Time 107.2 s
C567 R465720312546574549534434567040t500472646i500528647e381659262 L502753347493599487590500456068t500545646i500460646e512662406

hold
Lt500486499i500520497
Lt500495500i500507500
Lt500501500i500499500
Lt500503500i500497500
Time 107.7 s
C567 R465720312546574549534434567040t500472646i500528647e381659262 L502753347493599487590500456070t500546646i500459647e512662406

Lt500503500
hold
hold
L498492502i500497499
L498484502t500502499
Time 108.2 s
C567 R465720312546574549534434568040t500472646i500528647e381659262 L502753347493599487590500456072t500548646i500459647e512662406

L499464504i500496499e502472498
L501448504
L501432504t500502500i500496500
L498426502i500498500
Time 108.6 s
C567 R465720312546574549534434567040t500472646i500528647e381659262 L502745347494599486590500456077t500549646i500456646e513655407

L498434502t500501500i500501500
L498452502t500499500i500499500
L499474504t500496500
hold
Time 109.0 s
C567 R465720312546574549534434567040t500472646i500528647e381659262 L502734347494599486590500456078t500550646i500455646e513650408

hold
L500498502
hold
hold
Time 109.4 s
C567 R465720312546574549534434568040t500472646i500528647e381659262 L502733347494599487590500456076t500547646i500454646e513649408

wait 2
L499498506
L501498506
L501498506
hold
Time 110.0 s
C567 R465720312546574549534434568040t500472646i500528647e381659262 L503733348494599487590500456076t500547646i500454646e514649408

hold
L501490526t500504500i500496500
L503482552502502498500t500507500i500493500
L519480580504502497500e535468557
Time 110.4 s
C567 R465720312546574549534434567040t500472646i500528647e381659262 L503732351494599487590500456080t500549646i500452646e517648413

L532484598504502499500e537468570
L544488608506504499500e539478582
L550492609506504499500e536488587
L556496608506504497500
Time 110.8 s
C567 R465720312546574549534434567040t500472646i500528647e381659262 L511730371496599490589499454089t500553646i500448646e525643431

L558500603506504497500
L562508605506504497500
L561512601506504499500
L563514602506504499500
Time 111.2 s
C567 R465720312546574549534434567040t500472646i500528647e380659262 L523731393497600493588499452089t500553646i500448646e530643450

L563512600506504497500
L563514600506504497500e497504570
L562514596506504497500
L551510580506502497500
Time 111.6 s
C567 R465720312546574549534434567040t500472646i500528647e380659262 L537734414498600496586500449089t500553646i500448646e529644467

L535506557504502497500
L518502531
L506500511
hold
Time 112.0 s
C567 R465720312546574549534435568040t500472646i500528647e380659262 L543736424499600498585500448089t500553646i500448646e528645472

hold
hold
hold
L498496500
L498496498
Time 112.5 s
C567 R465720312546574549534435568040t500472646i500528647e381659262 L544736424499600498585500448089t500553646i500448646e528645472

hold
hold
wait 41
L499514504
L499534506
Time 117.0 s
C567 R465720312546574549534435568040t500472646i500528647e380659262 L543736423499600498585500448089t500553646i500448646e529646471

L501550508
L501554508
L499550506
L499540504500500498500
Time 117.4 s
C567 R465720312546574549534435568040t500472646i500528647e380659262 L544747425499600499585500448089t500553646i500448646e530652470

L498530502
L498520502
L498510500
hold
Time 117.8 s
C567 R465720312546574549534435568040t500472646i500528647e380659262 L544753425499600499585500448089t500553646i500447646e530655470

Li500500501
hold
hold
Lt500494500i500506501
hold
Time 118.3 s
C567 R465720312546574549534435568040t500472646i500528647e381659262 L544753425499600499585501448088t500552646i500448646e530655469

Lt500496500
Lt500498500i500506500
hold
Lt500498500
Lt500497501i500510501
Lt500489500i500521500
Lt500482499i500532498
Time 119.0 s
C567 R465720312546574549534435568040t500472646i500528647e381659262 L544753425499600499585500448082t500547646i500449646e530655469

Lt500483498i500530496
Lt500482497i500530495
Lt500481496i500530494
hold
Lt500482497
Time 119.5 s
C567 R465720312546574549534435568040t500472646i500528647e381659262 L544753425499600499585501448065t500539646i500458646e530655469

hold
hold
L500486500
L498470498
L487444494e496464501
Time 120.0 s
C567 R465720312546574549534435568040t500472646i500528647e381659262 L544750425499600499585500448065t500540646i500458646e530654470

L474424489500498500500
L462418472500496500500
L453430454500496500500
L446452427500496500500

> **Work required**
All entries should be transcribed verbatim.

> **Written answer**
Time 107.2 s
C567 R465720312546574549534434567040t500472646i500528647e381659262 L502753347493599487590500456068t500545646i500460646e512662406

hold
Lt500486499i500520497
Lt500495500i500507500
Lt500501500i500499500
Lt500503500i500497500
Time 107.7 s
C567 R465720312546574549534434567040t500472646i500528647e381659262 L502753347493599487590500456070t500546646i500459647e512662406

Lt500503500
hold
hold
L498492502i500497499
L498484502t500502499
Time 108.2 s
C567 R465720312546574549534434568040t500472646i500528647e381659262 L502753347493599487590500456072t500548646i500459647e512662406

L499464504i500496499e502472498
L501448504
L501432504t500502500i500496500
L498426502i500498500
Time 108.6 s
C567 R465720312546574549534434567040t500472646i500528647e381659262 L502745347494599486590500456077t500549646i500456646e513655407

L498434502t500501500i500501500
L498452502t500499500i500499500
L499474504t500496500
hold
Time 109.0 s
C567 R465720312546574549534434567040t500472646i500528647e381659262 L502734347494599486590500456078t500550646i500455646e513650408

hold
L500498502
hold
hold
Time 109.4 s
C567 R465720312546574549534434568040t500472646i500528647e381659262 L502733347494599487590500456076t500547646i500454646e513649408

wait 2
L499498506
L501498506
L501498506
hold
Time 110.0 s
C567 R465720312546574549534434568040t500472646i500528647e381659262 L503733348494599487590500456076t500547646i500454646e514649408

hold
L501490526t500504500i500496500
L503482552502502498500t500507500i500493500
L519480580504502497500e535468557
Time 110.4 s
C567 R465720312546574549534434567040t500472646i500528647e381659262 L503732351494599487590500456080t500549646i500452646e517648413

L532484598504502499500e537468570
L544488608506504499500e539478582
L550492609506504499500e536488587
L556496608506504497500
Time 110.8 s
C567 R465720312546574549534434567040t500472646i500528647e381659262 L511730371496599490589499454089t500553646i500448646e525643431

L558500603506504497500
L562508605506504497500
L561512601506504499500
L563514602506504499500
Time 111.2 s
C567 R465720312546574549534434567040t500472646i500528647e380659262 L523731393497600493588499452089t500553646i500448646e530643450

L563512600506504497500
L563514600506504497500e497504570
L562514596506504497500
L551510580506502497500
Time 111.6 s
C567 R465720312546574549534434567040t500472646i500528647e380659262 L537734414498600496586500449089t500553646i500448646e529644467

L535506557504502497500
L518502531
L506500511
hold
Time 112.0 s
C567 R465720312546574549534435568040t500472646i500528647e380659262 L543736424499600498585500448089t500553646i500448646e528645472

hold
hold
hold
L498496500
L498496498
Time 112.5 s
C567 R465720312546574549534435568040t500472646i500528647e381659262 L544736424499600498585500448089t500553646i500448646e528645472

hold
hold
wait 41
L499514504
L499534506
Time 117.0 s
C567 R465720312546574549534435568040t500472646i500528647e380659262 L543736423499600498585500448089t500553646i500448646e529646471

L501550508
L501554508
L499550506
L499540504500500498500
Time 117.4 s
C567 R465720312546574549534435568040t500472646i500528647e380659262 L544747425499600499585500448089t500553646i500448646e530652470

L498530502
L498520502
L498510500
hold
Time 117.8 s
C567 R465720312546574549534435568040t500472646i500528647e380659262 L544753425499600499585500448089t500553646i500447646e530655470

Li500500501
hold
hold
Lt500494500i500506501
hold
Time 118.3 s
C567 R465720312546574549534435568040t500472646i500528647e381659262 L544753425499600499585501448088t500552646i500448646e530655469

Lt500496500
Lt500498500i500506500
hold
Lt500498500
Lt500497501i500510501
Lt500489500i500521500
Lt500482499i500532498
Time 119.0 s
C567 R465720312546574549534435568040t500472646i500528647e381659262 L544753425499600499585500448082t500547646i500449646e530655469

Lt500483498i500530496
Lt500482497i500530495
Lt500481496i500530494
hold
Lt500482497
Time 119.5 s
C567 R465720312546574549534435568040t500472646i500528647e381659262 L544753425499600499585501448065t500539646i500458646e530655469

hold
hold
L500486500
L498470498
L487444494e496464501
Time 120.0 s
C567 R465720312546574549534435568040t500472646i500528647e381659262 L544750425499600499585500448065t500540646i500458646e530654470

L474424489500498500500
L462418472500496500500
L453430454500496500500
L446452427500496500500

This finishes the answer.